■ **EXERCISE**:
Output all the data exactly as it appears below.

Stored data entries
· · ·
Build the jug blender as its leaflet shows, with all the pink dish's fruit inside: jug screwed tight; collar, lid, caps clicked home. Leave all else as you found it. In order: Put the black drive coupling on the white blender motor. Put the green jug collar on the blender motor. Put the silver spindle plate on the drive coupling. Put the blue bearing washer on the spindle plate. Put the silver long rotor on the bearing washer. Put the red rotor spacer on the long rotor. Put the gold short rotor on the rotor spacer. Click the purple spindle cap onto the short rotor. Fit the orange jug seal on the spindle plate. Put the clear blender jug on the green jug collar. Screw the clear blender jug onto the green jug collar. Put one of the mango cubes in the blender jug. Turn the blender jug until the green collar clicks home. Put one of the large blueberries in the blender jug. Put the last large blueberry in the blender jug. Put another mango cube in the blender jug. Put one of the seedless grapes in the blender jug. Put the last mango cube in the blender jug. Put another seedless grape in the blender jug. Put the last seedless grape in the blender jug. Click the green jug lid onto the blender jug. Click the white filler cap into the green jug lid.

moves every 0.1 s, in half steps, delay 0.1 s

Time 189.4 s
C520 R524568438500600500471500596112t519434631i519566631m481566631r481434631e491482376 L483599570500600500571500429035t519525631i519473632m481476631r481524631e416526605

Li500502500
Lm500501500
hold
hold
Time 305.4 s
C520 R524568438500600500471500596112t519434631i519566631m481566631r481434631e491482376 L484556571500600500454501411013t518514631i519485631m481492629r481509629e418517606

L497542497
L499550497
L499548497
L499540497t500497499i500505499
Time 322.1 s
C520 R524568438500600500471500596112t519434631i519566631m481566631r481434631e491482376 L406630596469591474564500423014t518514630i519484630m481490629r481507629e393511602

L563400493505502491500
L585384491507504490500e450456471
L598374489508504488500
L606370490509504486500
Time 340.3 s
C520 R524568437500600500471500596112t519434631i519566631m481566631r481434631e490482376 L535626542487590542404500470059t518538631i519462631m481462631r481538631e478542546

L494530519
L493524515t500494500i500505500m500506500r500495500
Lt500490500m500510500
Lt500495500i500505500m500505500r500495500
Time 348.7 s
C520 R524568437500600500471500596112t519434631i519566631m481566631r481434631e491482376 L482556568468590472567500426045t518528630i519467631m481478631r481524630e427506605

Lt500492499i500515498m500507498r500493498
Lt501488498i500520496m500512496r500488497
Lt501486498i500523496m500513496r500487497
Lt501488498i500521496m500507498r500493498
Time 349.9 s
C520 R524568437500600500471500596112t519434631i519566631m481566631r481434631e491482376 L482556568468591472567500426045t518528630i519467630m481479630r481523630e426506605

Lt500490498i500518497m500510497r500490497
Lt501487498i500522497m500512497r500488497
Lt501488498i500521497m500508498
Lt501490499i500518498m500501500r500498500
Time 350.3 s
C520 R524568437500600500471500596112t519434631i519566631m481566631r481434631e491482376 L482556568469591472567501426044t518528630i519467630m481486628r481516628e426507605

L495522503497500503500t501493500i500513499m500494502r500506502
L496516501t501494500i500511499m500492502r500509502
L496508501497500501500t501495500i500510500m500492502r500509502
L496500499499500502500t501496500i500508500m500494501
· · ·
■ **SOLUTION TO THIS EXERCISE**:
Build the jug blender as its leaflet shows, with all the pink dish's fruit inside: jug screwed tight; collar, lid, caps clicked home. Leave all else as you found it. In order: Put the black drive coupling on the white blender motor. Put the green jug collar on the blender motor. Put the silver spindle plate on the drive coupling. Put the blue bearing washer on the spindle plate. Put the silver long rotor on the bearing washer. Put the red rotor spacer on the long rotor. Put the gold short rotor on the rotor spacer. Click the purple spindle cap onto the short rotor. Fit the orange jug seal on the spindle plate. Put the clear blender jug on the green jug collar. Screw the clear blender jug onto the green jug collar. Put one of the mango cubes in the blender jug. Turn the blender jug until the green collar clicks home. Put one of the large blueberries in the blender jug. Put the last large blueberry in the blender jug. Put another mango cube in the blender jug. Put one of the seedless grapes in the blender jug. Put the last mango cube in the blender jug. Put another seedless grape in the blender jug. Put the last seedless grape in the blender jug. Click the green jug lid onto the blender jug. Click the white filler cap into the green jug lid.

moves every 0.1 s, in half steps, delay 0.1 s

Time 189.4 s
C520 R524568438500600500471500596112t519434631i519566631m481566631r481434631e491482376 L483599570500600500571500429035t519525631i519473632m481476631r481524631e416526605

Li500502500
Lm500501500
hold
hold
Time 305.4 s
C520 R524568438500600500471500596112t519434631i519566631m481566631r481434631e491482376 L484556571500600500454501411013t518514631i519485631m481492629r481509629e418517606

L497542497
L499550497
L499548497
L499540497t500497499i500505499
Time 322.1 s
C520 R524568438500600500471500596112t519434631i519566631m481566631r481434631e491482376 L406630596469591474564500423014t518514630i519484630m481490629r481507629e393511602

L563400493505502491500
L585384491507504490500e450456471
L598374489508504488500
L606370490509504486500
Time 340.3 s
C520 R524568437500600500471500596112t519434631i519566631m481566631r481434631e490482376 L535626542487590542404500470059t518538631i519462631m481462631r481538631e478542546

L494530519
L493524515t500494500i500505500m500506500r500495500
Lt500490500m500510500
Lt500495500i500505500m500505500r500495500
Time 348.7 s
C520 R524568437500600500471500596112t519434631i519566631m481566631r481434631e491482376 L482556568468590472567500426045t518528630i519467631m481478631r481524630e427506605

Lt500492499i500515498m500507498r500493498
Lt501488498i500520496m500512496r500488497
Lt501486498i500523496m500513496r500487497
Lt501488498i500521496m500507498r500493498
Time 349.9 s
C520 R524568437500600500471500596112t519434631i519566631m481566631r481434631e491482376 L482556568468591472567500426045t518528630i519467630m481479630r481523630e426506605

Lt500490498i500518497m500510497r500490497
Lt501487498i500522497m500512497r500488497
Lt501488498i500521497m500508498
Lt501490499i500518498m500501500r500498500
Time 350.3 s
C520 R524568437500600500471500596112t519434631i519566631m481566631r481434631e491482376 L482556568469591472567501426044t518528630i519467630m481486628r481516628e426507605

L495522503497500503500t501493500i500513499m500494502r500506502
L496516501t501494500i500511499m500492502r500509502
L496508501497500501500t501495500i500510500m500492502r500509502
L496500499499500502500t501496500i500508500m500494501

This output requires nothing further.